Proposal under the Indian Contract Act is, when one person signifies to another his willingness to do or to abstain from doing anything, with a view to obtaining the assent of that other to such act or abstinence, he is said to make a proposal.
The person who offers/proposes is called an offer or/promisor.
A proposal may be by words or conduct.
Essentials elements of offer are:
1. Expression of willingness to do or not to do something,
2. Made to another,
3. With the object of gaining consent of the other person to such act or abstinence.
Types of Offer:
1. Specific Offer: An offer made to a definite person or body of persons is called a specific offer. A specific offer can usually be accepted only by the person or persons to whom it is made.
2. General Offer: when an offer is addressed to the whole world, it is called general offer. A general offer can be accepted by anyone.
Offer and Invitation to Offer
An offer is different from an invitation to offer.
An “offer” is the final expression of willingness by the offer or to be bound by his offer, whereas
Where a party, without expressing his final willingness, proposes certain terms on which he is willing to negotiate, he does not make an offer but merely ‘invites’ the other party to make an offer on those terms. This has been termed as an “invitation to offer.”
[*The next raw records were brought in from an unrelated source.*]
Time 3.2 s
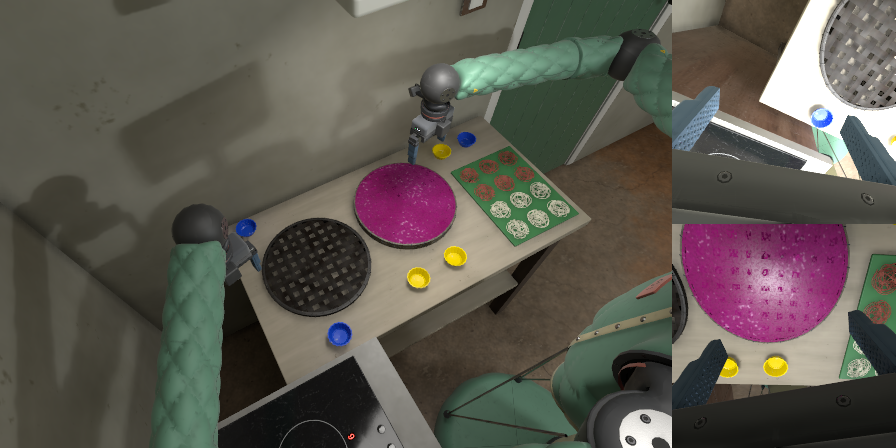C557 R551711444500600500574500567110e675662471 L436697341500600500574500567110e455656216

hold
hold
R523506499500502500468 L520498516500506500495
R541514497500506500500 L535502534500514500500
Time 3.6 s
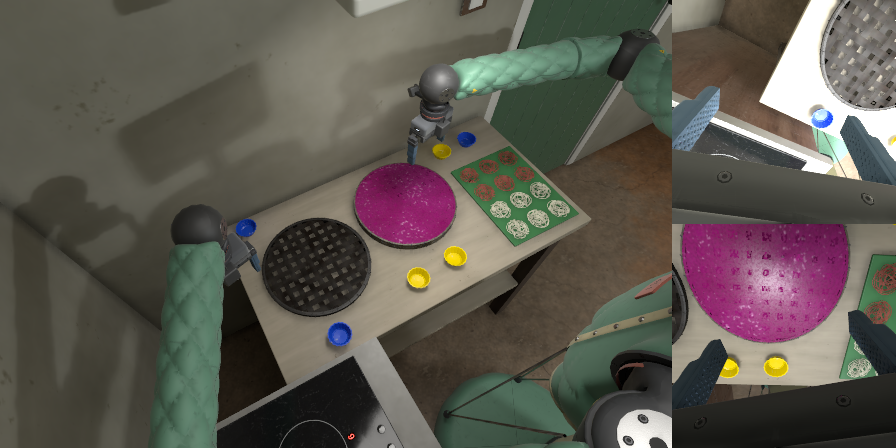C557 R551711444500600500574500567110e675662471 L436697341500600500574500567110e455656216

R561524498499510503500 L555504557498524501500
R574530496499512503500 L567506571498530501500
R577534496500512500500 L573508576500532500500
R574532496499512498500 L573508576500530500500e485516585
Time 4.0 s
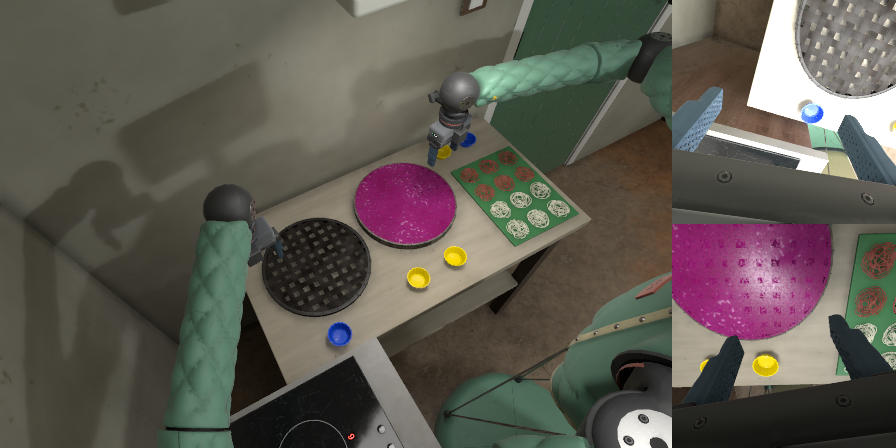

For example:- a book seller sends catalogue of books indicating price of various books to many persons. This is an ‘invitation to offer.’ The interested party may make an offer and the book-seller may accept or reject the offer.
Cross Offers: when two parties make identical offers to each other, in ignorance of each other’s offer, the offers are ‘cross-offers’. Such offers do not constitute acceptance of one’s offer by the other and as such there is no completed agreement.
For example, A wrote to B offering to sell him certain goods. On the same day, B wrote to A offering to buy the same goods, the letters crossed in the post. There is no concluded contract between A and B.
When the person to whom the proposal is made signifies his assent, it is an acceptance of the proposal. An accepted proposal is called promise or an agreement.
The person to whom offer/proposal is made is called an offeree / promisee.
An offer can be accepted only by the person to whom it is made.
Essentials of Acceptance:
1. It must be absolute and unconditional,
2. It must be communicated to the offer or,
3. The acceptor must be aware of the proposal at the time of the offer.
According to Anson, just as when the lighted matchstick comes into contact with the trail of gunpowder, there would be explosion and then it will not be possible to bring the things back to the original position, similarly, after the offer is accepted it creates a contract whereby both the parties become bound and none of them can go back.
Components Of Contract
Section 10 of the Contract Act lays down that, all agreements are contract it they are made by:--
1. By Free Consent of the Parties,
2. Competent to Contract,
3. For a lawful Consideration,
4. With a lawful object, and
5. Not expressly declares to be void
Competency to Contract:
Section 11 of the Contract Act provides that, every person is competent to contract who is:
1. Of the age of Majority,
2. Of Sound Mind, and
3. Not Disqualified from contracting by law.
Thus, minors, persons of unsound mind and persons disqualified by law are incompetent to contract. The age of the majority is 18 years, but where a guardian is appointed it is 21 years.
Minor’s Agreement: in the case of Mohoribibi versus Dharmodass Ghosh it was held that a minor’s agreement is void.
Effects of Minor’s Agreement:
1. No estoppel against minor: a minor will not be stopped from alleging that the agreement entered into is not enforceable and no liability can be fasten upon him.
2. Ratification of Minor’s agreement: a person cannot on attaining majority ratify an agreement made by him during his minority. Ratification relates back to the date of making of the contract and, therefore, a contract which was then void, cannot be made valid by subsequent ratification.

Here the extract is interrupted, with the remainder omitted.